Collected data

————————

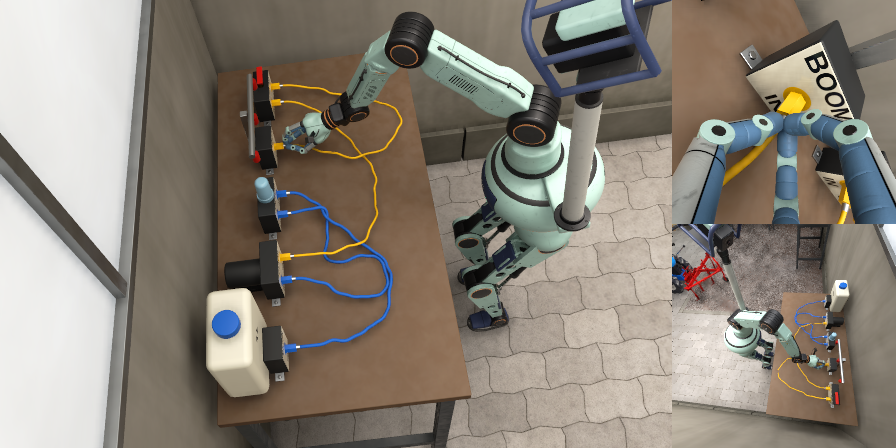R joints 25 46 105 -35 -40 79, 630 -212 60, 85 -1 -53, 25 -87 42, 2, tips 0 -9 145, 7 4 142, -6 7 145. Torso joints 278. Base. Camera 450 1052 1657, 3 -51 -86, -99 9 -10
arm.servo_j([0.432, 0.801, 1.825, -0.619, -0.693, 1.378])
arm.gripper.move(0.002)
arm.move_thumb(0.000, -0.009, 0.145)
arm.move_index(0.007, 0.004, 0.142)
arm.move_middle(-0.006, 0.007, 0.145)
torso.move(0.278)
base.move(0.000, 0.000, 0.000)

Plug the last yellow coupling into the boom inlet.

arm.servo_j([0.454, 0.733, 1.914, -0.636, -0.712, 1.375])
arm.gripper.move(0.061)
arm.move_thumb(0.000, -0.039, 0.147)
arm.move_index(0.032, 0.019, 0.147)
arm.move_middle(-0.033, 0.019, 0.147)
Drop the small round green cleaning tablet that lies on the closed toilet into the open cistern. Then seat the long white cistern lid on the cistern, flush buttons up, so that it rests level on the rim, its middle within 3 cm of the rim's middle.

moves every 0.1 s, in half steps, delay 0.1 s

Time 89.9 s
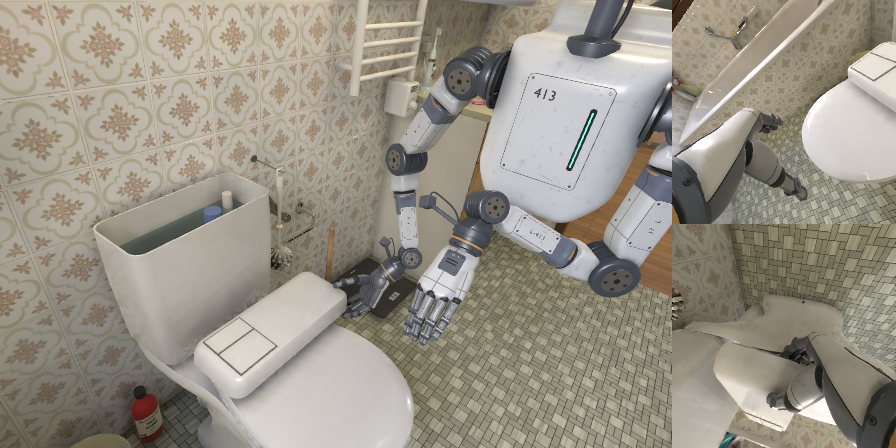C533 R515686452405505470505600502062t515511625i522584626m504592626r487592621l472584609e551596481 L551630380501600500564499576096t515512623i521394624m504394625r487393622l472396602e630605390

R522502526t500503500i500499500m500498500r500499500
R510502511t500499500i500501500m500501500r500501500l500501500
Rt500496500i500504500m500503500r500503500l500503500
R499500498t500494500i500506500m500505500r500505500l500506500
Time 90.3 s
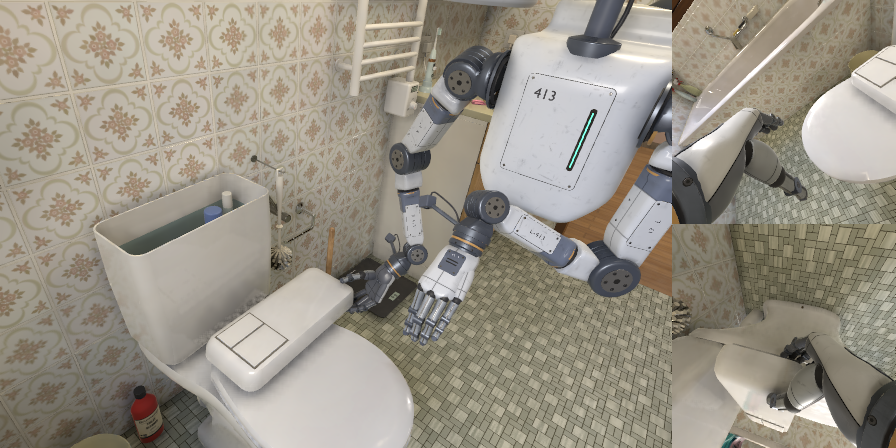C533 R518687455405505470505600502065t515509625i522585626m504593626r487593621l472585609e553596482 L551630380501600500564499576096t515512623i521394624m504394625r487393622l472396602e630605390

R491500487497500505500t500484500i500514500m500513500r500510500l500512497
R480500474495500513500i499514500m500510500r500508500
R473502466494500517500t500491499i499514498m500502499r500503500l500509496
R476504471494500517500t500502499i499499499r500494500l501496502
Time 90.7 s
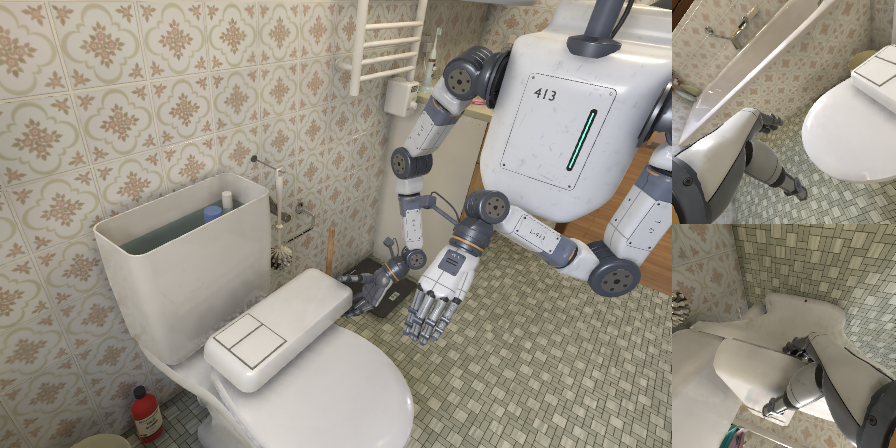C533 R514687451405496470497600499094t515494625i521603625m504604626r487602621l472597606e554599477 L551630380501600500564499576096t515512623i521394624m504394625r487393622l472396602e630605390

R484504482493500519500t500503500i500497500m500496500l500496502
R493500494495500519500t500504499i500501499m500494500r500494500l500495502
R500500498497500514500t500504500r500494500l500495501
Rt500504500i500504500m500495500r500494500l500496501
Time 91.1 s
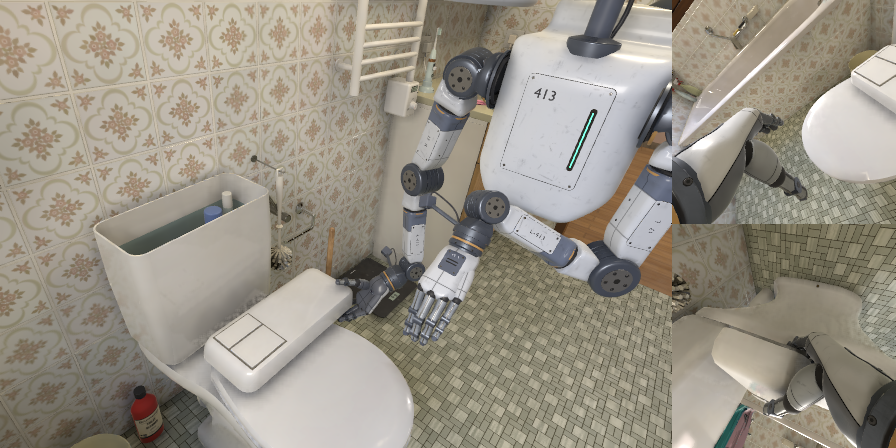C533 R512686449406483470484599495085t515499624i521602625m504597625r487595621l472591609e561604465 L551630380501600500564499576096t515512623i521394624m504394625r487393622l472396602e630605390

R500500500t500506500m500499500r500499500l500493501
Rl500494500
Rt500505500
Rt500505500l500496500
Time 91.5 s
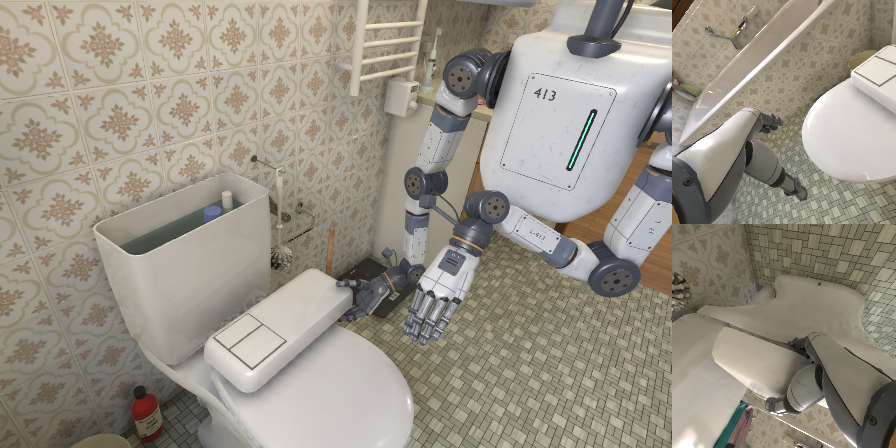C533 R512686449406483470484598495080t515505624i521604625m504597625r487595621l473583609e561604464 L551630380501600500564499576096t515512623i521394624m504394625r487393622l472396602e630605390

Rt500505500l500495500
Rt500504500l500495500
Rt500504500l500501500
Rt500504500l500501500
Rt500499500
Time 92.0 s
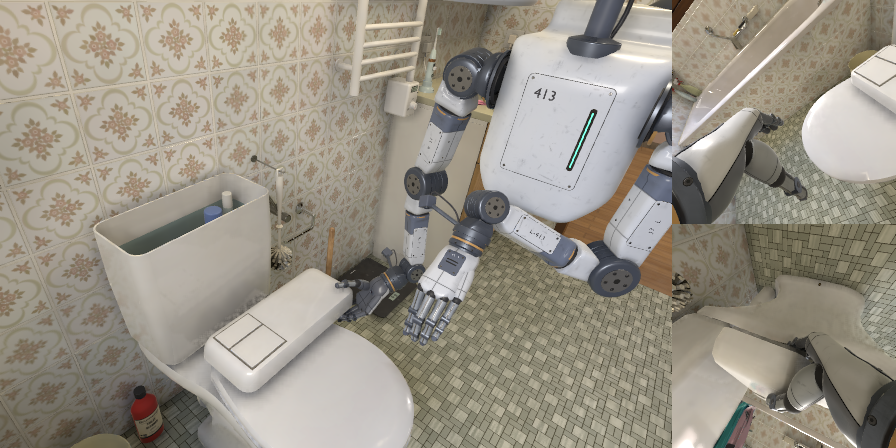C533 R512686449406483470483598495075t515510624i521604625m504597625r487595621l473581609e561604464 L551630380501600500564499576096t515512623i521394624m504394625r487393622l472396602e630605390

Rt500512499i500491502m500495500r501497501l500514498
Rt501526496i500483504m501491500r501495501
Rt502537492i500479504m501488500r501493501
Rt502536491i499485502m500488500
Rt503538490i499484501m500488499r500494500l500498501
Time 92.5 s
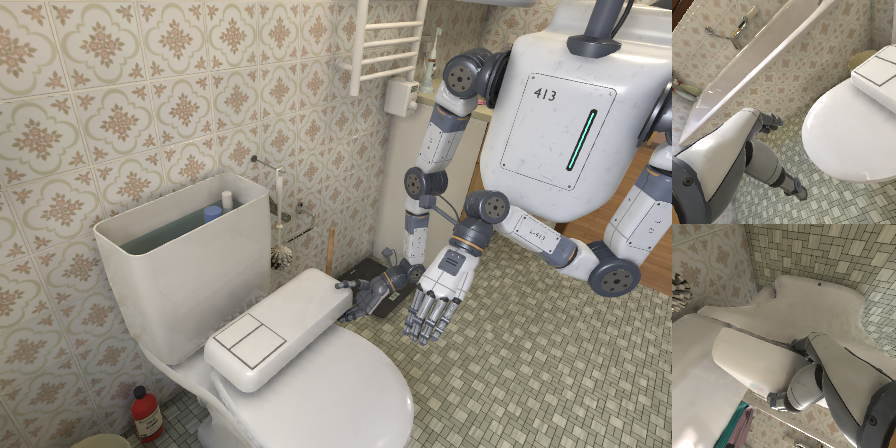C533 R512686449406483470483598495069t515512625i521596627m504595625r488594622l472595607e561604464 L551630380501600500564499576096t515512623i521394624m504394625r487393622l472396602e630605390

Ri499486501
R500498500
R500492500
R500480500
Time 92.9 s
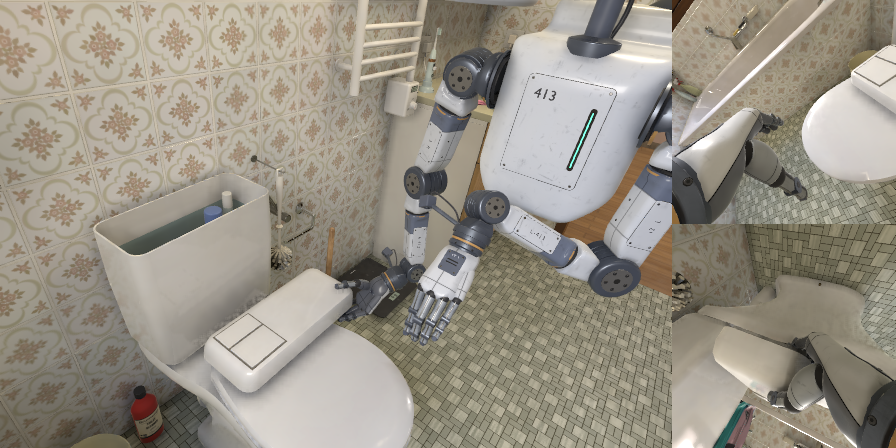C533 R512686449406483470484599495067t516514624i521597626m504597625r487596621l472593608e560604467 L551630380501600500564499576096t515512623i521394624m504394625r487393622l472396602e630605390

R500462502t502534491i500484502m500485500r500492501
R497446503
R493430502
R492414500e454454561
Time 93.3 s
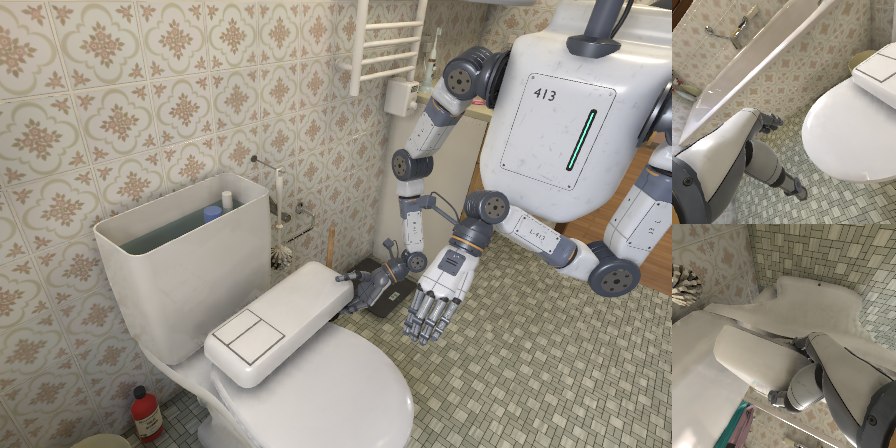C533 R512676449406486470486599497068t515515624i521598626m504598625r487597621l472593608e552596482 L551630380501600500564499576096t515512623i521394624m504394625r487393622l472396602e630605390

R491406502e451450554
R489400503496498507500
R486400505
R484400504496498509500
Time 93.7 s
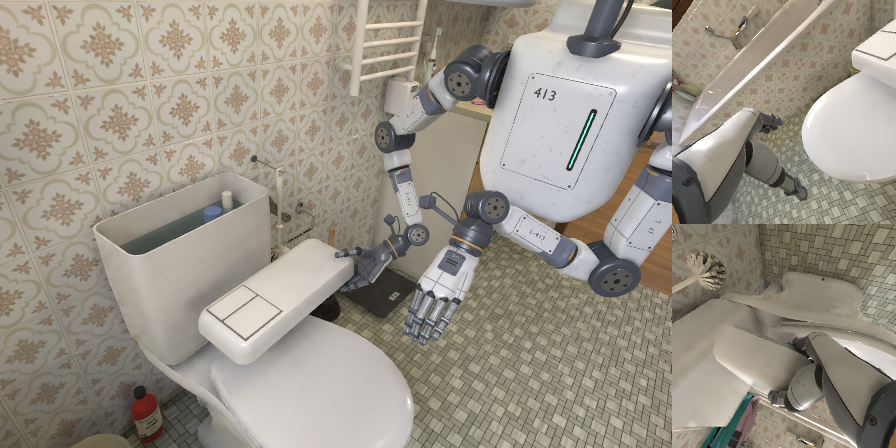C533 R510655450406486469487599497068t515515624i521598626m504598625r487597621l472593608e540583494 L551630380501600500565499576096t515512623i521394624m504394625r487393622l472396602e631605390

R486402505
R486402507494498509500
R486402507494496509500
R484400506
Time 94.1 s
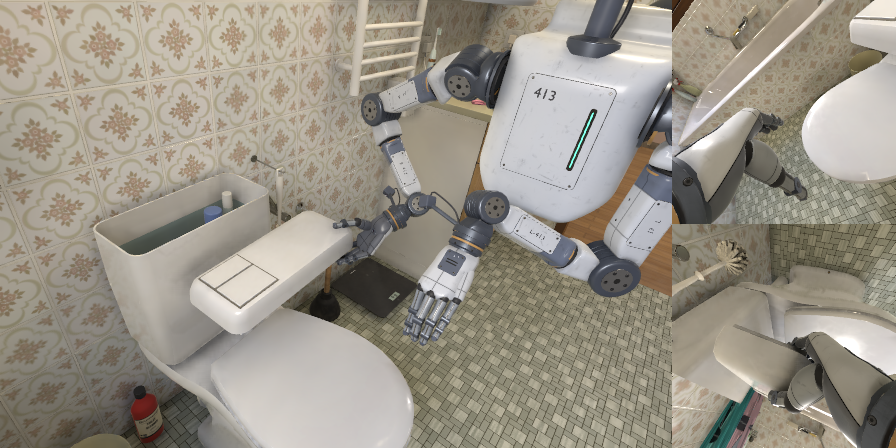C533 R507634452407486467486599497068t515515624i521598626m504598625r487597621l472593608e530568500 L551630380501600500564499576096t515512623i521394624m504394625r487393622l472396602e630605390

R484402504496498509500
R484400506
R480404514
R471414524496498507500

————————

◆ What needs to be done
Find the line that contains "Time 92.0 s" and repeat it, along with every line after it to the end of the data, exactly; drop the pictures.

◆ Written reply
Time 92.0 s
C533 R512686449406483470483598495075t515510624i521604625m504597625r487595621l473581609e561604464 L551630380501600500564499576096t515512623i521394624m504394625r487393622l472396602e630605390

Rt500512499i500491502m500495500r501497501l500514498
Rt501526496i500483504m501491500r501495501
Rt502537492i500479504m501488500r501493501
Rt502536491i499485502m500488500
Rt503538490i499484501m500488499r500494500l500498501
Time 92.5 s
C533 R512686449406483470483598495069t515512625i521596627m504595625r488594622l472595607e561604464 L551630380501600500564499576096t515512623i521394624m504394625r487393622l472396602e630605390

Ri499486501
R500498500
R500492500
R500480500
Time 92.9 s
C533 R512686449406483470484599495067t516514624i521597626m504597625r487596621l472593608e560604467 L551630380501600500564499576096t515512623i521394624m504394625r487393622l472396602e630605390

R500462502t502534491i500484502m500485500r500492501
R497446503
R493430502
R492414500e454454561
Time 93.3 s
C533 R512676449406486470486599497068t515515624i521598626m504598625r487597621l472593608e552596482 L551630380501600500564499576096t515512623i521394624m504394625r487393622l472396602e630605390

R491406502e451450554
R489400503496498507500
R486400505
R484400504496498509500
Time 93.7 s
C533 R510655450406486469487599497068t515515624i521598626m504598625r487597621l472593608e540583494 L551630380501600500565499576096t515512623i521394624m504394625r487393622l472396602e631605390

R486402505
R486402507494498509500
R486402507494496509500
R484400506
Time 94.1 s
C533 R507634452407486467486599497068t515515624i521598626m504598625r487597621l472593608e530568500 L551630380501600500564499576096t515512623i521394624m504394625r487393622l472396602e630605390

R484402504496498509500
R484400506
R480404514
R471414524496498507500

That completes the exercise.